A corporation operates according to state law, and is formed by filing Articles of Incorporation with the Secretary of State. Although each state has its own preferred form, the Articles almost always require you to supply the business name, purpose of the company, and how may shares of stock the corporation is authorized to issue.
The life of a corporation is theoretically everlasting. In other words, the company will remain in existence until it is dissolved, by either state administrative action or voluntarily by the shareholders. The process for shareholder dissolution can vary between states, but usually requires the filing of Articles of Dissolution with the secretary of state and winding up corporate affairs by settling creditor claims and distributing remaining assets. If the shareholders do not complete this step, the corporation does not dissolve and instead remains inactive. Inactive corporations are not operational and have no revenue or expenses, but are still deemed to be in existence. During periods of inactive status, the corporation must still file tax returns and annual reports, and continues to be potentially liable to creditors.

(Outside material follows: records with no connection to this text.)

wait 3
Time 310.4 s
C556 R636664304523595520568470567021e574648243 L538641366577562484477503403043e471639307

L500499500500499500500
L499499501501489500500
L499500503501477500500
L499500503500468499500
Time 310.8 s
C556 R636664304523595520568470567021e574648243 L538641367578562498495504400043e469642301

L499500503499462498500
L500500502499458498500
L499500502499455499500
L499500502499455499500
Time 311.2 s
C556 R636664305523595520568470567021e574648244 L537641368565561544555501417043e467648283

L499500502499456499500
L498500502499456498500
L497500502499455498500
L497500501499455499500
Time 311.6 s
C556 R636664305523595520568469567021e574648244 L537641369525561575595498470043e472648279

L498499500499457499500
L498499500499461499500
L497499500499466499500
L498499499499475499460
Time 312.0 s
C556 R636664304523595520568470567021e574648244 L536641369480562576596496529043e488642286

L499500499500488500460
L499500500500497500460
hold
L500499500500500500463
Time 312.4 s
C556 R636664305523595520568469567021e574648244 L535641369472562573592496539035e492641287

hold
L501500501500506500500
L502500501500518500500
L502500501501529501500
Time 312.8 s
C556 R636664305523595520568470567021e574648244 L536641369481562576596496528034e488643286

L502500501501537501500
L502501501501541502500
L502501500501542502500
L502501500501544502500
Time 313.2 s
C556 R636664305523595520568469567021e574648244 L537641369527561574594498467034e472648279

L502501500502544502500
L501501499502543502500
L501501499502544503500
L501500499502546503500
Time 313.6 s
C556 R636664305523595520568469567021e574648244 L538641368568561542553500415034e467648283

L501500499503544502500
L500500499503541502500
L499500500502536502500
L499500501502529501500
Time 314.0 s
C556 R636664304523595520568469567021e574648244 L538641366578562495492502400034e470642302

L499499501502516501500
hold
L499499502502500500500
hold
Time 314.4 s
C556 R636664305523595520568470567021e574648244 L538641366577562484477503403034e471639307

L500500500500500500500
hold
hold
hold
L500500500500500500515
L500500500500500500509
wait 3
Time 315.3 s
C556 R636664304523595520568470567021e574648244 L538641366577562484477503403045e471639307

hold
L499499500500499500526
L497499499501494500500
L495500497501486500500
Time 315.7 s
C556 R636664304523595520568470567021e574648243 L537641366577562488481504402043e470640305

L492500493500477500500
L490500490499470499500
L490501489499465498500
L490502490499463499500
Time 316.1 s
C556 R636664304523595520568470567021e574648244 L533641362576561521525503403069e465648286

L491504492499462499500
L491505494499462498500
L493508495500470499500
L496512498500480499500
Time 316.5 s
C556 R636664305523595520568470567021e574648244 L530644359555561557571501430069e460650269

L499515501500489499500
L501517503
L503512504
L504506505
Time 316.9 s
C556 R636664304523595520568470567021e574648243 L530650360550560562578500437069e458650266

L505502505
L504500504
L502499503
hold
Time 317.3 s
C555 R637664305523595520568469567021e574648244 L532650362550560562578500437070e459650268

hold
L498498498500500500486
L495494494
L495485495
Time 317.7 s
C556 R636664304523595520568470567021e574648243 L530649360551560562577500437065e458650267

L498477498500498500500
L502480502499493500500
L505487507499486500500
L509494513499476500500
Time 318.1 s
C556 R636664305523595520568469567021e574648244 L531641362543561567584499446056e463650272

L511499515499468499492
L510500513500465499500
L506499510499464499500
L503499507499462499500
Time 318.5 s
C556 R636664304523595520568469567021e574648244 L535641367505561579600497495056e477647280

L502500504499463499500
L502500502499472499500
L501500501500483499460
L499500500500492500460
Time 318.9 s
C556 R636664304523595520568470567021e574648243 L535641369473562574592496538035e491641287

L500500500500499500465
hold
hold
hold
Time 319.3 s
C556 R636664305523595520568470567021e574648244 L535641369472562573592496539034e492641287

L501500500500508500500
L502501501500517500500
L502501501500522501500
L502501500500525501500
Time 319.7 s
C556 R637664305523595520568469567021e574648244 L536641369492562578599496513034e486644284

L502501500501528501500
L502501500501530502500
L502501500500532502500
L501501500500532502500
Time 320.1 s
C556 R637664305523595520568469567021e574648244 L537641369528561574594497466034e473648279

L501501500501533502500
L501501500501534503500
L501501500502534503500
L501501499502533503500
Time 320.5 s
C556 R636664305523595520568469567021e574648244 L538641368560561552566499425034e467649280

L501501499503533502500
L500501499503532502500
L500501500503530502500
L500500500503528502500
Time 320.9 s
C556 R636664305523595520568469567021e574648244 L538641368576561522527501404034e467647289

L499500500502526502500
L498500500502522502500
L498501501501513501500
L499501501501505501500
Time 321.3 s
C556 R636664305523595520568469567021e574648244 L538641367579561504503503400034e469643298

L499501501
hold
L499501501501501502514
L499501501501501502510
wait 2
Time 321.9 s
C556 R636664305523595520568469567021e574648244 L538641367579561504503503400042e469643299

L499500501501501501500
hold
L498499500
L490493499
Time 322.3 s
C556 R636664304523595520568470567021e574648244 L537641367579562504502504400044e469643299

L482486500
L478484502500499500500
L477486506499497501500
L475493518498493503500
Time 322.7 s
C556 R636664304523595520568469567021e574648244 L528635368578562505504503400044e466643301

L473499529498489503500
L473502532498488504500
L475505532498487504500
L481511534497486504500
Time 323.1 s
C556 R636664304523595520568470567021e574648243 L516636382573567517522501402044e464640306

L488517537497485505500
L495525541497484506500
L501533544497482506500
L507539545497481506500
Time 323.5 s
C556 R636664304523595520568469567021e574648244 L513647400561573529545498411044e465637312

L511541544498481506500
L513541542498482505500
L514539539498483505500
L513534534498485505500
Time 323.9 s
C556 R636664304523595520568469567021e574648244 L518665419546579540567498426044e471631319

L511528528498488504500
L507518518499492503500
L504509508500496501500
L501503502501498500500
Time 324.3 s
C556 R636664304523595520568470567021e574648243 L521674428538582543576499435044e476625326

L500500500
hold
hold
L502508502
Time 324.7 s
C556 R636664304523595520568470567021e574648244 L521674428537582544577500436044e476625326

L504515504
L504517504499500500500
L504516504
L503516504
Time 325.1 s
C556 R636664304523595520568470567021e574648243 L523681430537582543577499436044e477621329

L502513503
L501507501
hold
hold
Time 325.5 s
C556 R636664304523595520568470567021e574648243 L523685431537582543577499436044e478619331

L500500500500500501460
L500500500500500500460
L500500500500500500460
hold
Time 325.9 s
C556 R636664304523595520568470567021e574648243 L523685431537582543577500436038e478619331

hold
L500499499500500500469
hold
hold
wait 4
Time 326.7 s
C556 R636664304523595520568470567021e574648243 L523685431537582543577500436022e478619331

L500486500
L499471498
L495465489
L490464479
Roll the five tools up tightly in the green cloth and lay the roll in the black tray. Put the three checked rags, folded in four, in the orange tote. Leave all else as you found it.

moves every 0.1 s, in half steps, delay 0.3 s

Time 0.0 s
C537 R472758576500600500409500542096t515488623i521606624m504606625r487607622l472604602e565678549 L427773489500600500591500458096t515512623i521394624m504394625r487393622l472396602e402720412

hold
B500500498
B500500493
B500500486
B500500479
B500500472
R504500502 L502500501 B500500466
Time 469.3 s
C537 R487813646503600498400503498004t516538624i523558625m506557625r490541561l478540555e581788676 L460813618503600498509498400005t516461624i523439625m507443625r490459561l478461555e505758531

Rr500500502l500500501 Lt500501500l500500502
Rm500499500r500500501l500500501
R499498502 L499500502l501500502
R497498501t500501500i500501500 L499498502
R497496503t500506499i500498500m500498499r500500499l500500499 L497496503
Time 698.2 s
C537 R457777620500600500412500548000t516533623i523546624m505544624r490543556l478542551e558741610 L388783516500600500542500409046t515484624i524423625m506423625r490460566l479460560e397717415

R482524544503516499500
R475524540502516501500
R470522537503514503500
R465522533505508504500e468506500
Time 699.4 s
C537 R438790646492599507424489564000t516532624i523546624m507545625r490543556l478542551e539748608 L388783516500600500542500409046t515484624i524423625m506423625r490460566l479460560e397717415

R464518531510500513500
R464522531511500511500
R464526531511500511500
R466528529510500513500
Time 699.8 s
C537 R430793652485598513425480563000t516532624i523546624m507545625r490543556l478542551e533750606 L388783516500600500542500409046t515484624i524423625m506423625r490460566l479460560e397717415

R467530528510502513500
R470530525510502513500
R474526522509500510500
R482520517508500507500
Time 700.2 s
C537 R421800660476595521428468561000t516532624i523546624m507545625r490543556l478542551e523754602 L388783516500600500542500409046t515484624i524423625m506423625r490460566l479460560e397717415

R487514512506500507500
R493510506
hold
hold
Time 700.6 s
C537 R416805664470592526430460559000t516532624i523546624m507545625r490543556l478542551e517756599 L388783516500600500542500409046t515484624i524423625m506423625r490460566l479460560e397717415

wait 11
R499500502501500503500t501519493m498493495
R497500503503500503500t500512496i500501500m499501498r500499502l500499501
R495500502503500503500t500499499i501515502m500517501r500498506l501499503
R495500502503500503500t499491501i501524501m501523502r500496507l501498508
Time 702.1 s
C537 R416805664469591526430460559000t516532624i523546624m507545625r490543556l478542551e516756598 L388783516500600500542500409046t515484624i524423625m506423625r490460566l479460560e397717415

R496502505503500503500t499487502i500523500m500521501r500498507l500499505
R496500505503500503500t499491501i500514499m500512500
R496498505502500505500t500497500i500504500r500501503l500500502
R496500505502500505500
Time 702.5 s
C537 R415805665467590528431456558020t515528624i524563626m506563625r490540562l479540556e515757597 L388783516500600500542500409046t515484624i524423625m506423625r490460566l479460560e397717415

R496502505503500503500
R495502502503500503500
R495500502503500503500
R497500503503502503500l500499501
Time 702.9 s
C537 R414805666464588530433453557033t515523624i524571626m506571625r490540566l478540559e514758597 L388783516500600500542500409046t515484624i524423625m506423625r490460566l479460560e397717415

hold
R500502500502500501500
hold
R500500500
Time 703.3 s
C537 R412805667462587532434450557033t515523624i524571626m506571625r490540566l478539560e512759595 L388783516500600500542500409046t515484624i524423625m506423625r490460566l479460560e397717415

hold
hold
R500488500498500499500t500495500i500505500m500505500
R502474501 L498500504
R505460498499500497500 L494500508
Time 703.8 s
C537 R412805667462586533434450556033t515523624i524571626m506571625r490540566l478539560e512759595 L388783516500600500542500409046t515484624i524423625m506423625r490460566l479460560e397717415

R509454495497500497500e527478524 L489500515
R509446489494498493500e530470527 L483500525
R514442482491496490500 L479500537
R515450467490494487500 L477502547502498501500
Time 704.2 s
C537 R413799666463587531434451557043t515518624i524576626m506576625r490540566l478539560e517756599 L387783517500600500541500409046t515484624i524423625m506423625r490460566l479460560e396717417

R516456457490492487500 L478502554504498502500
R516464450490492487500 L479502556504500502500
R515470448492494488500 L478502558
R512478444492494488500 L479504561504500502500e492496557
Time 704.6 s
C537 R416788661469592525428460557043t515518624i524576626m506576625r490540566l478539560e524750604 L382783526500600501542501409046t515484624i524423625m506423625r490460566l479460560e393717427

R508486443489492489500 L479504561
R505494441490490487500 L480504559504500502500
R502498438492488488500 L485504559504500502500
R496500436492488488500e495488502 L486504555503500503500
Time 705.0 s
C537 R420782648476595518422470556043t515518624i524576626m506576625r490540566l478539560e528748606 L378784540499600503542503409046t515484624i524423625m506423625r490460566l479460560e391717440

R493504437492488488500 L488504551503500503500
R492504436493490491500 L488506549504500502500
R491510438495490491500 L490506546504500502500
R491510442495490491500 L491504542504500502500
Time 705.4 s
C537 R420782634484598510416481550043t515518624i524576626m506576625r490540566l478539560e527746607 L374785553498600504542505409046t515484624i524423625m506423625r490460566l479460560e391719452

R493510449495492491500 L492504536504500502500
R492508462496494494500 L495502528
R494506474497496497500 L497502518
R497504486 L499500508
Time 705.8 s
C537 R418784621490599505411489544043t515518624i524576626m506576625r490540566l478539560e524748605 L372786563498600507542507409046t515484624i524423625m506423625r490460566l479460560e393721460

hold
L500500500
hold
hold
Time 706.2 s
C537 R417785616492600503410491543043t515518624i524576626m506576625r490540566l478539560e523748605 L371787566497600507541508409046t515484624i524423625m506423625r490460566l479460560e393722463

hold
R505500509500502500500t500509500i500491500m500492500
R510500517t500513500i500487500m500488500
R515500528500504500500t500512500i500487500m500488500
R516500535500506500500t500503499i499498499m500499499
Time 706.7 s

Although a corporation may become inactive voluntarily by ceasing operations, it may also be placed on inactive status by the state. Most states will automatically remove a corporation's active status if the company has failed to file required annual reports or any other state-required documents. However, the time period in which such reports can remain delinquent before inactive status kicks in can vary from state to state. For example, in Louisiana, a corporation will only be placed on inactive status if you fail to file three years in a row. In Georgia, a corporation can be declared inactive if an annual report is delinquent for more than 60 days.
Like revocation, the process for reinstatement of an administratively inactive corporation can vary from state to state. Georgia, for example, requires a formal request for reinstatement filed along with the current annual report and a filing fee. In Maine, penalties are assessed against the corporation, which must be paid. Further, the state requires the corporation to file an application indicating the grounds for dissolution have been corrected. The application will be reviewed by the Secretary of State for completeness before reinstatement will be approved. In contrast, Alaska does not require the filing of a formal reinstatement request, but imposes the payment of double the filing fees plus all fees that would have been due during the period while the corporation was dissolved. In Alaska, reinstatement is only available for two years after a corporation is declared inactive; after that time, the company must start over with the incorporation process.